Dabei solle einem aber bewusst sein, dass es nicht nur ums Dolmetschen geht, sondern vor allem darum, kultursensibel zu vermitteln. Wie das geht? Zunächst ist es Sinan wichtig, durch gegenseitiges Kennenlernen das Vertrauen zwischen dem Migranten und der Fachkraft herzustellen. Sobald es eine Vertrauensbasis gebe, falle es dem Migranten oder Flüchtling leichter, über seine Probleme zu sprechen. Und natürlich sei es einfacher, sich zu öffnen, wenn jemand dabei ist, der dieselbe Sprache spricht und aus demselben Kulturkreis stammt. „Letztendlich versuchen wir nur eine Brücke zwischen den Migranten und Fachkräften zu bauen und beide Seiten für die jeweilige Kultur des anderen zu sensibilisieren, nicht mehr und nicht weniger.“ 

Leichtere Integration

Sinan ist der Meinung, dass der Beruf des Sprach- und Integrationsmittlers in Zukunft noch stärker gefragt sein wird. Schließlich sei es endlich an der Zeit, dass Deutschland, das sich seit Anfang 2000 offiziell als Einwanderungsgesellschaft bezeichnet, diese auch aktiv gestalte. Angesichts der aktuellen Ereignisse in der internationalen Politik seien gerade in jüngster Zeit viele Menschen als Flüchtlinge oder Asylsuchende nach Deutschland gekommen, die auch vorhätten, langfristig zu bleiben. Deshalb sei es besonders wichtig, diesen Menschen einen leichteren Zugang zur medizinischen und sozialen Versorgung sowie zu den gesellschaftlichen Strukturen allgemein zu ermöglichen, um ihre Integration zu erleichtern.
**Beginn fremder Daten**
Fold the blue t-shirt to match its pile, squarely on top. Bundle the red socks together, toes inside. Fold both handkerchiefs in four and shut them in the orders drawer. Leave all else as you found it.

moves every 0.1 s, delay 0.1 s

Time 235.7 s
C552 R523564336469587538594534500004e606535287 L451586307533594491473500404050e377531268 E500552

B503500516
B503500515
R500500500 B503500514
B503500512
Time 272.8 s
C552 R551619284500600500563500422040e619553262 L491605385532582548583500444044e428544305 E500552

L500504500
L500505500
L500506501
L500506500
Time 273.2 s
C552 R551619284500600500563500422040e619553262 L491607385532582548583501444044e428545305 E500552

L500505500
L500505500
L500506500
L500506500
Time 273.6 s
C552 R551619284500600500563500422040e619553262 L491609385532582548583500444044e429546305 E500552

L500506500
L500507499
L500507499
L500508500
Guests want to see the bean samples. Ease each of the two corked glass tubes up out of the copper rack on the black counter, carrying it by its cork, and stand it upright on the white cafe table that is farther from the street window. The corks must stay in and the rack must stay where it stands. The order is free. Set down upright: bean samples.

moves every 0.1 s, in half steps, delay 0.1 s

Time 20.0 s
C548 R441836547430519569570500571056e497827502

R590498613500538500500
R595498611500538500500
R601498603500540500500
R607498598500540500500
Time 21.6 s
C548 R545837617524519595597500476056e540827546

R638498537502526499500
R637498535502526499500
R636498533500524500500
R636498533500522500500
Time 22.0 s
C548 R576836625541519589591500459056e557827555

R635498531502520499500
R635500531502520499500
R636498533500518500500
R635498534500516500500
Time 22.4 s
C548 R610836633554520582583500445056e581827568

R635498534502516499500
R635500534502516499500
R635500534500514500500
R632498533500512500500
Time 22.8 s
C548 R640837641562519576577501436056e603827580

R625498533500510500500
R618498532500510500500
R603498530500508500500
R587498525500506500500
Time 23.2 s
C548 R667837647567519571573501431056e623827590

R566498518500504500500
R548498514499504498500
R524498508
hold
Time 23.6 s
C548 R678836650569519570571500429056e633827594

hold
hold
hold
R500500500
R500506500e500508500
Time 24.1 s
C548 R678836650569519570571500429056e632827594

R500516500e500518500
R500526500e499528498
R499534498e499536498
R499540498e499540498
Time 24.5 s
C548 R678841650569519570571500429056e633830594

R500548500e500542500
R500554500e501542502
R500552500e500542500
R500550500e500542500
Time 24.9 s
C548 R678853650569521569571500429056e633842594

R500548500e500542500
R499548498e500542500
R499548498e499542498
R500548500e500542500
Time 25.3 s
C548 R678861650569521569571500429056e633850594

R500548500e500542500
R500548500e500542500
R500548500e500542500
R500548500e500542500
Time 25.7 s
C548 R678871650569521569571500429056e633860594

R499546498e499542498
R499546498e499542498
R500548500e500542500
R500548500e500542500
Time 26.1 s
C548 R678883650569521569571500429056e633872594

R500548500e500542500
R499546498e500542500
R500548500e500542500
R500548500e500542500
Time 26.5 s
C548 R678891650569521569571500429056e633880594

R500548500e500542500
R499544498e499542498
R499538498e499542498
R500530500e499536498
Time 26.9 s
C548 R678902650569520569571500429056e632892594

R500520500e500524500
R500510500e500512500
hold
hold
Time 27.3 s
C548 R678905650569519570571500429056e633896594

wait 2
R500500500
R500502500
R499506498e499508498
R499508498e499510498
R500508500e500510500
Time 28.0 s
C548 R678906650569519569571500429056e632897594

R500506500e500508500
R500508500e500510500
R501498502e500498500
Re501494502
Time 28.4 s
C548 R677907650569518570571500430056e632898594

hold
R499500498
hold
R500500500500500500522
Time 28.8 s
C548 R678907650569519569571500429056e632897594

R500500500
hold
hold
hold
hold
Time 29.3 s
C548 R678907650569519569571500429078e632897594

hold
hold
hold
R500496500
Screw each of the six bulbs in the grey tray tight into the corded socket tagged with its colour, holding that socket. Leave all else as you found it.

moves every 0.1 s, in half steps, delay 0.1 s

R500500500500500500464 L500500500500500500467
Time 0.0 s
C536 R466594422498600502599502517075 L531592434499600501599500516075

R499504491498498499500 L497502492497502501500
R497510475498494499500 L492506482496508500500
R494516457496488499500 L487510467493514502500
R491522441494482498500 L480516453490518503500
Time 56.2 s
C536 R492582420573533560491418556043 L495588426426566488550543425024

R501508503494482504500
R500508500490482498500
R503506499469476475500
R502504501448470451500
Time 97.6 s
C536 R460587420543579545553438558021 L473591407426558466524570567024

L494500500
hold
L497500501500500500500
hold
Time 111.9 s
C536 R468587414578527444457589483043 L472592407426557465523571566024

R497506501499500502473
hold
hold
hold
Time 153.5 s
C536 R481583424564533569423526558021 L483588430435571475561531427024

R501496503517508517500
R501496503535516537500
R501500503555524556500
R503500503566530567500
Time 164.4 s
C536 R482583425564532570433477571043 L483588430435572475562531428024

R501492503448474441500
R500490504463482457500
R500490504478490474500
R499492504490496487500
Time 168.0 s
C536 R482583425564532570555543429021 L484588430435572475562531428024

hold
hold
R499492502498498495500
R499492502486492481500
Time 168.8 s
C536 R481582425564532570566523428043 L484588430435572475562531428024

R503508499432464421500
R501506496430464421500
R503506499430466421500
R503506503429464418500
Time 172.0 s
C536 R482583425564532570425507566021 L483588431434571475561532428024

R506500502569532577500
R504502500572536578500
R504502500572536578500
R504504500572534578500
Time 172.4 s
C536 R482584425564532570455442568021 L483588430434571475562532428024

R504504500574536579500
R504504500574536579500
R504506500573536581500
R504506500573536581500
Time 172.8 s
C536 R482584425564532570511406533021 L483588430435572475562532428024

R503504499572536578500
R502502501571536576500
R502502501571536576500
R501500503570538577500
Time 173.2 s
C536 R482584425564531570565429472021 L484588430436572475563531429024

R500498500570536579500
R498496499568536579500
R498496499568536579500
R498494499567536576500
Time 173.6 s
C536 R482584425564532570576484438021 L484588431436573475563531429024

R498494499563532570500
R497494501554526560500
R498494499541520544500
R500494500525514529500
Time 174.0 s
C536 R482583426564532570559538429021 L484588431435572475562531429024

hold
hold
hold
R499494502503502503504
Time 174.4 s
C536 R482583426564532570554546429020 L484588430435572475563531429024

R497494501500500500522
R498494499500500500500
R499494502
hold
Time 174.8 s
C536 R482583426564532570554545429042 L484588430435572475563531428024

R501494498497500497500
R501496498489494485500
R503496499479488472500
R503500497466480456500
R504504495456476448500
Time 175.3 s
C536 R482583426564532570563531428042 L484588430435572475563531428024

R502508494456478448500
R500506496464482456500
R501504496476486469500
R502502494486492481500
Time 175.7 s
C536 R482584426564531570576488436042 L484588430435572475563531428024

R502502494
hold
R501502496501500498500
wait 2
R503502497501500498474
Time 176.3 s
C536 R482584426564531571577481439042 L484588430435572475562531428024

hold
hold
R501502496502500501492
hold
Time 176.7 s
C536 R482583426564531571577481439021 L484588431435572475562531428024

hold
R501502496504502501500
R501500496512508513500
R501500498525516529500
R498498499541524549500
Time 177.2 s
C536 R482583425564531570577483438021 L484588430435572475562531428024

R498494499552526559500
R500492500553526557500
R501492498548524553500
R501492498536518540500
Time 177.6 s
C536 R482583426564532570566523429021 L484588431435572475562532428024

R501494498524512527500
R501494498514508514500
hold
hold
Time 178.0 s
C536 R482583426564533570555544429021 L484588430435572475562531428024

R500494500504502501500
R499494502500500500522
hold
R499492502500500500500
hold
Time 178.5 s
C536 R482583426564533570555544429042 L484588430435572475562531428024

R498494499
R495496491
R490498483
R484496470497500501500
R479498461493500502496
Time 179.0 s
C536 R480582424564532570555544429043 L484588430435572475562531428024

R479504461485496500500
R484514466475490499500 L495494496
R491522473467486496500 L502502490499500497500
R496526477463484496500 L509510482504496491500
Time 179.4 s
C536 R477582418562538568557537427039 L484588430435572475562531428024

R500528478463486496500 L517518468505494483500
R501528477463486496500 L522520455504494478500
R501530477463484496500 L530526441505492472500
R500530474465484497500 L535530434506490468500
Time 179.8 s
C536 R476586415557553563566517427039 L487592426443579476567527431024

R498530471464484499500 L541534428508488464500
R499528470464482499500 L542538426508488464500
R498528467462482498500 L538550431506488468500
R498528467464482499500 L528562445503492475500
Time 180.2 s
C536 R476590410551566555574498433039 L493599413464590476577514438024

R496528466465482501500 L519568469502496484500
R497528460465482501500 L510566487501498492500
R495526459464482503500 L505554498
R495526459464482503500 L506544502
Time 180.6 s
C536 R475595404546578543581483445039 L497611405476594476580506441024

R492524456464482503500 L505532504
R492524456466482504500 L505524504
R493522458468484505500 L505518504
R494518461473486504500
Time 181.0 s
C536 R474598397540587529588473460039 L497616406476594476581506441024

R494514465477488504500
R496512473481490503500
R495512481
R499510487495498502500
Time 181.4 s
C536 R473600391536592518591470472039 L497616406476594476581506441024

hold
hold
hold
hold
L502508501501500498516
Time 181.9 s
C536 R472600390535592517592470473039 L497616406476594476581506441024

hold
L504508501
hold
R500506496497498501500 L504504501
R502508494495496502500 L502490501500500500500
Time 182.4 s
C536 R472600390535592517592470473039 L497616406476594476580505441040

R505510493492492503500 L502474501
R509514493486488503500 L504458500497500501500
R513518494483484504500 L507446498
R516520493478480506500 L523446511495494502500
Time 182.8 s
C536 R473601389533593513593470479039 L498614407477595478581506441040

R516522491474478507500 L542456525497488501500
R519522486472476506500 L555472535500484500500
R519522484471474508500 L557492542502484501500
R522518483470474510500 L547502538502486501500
Wenn diese Menschen erst einmal erkennen würden, dass sie hier Chancen und Entwicklungsmöglichkeiten haben, seien sie auch eher bereit und motiviert, sich zu integrieren. Allerdings müsse auch ihnen bewusst sein, dass sie sich selbst bemühen sollten, sich in die Gesellschaft einzubringen. Nur wenn beide Seiten mitarbeiten und Interesse zeigen, könne Integration gelingen, meint Sinan.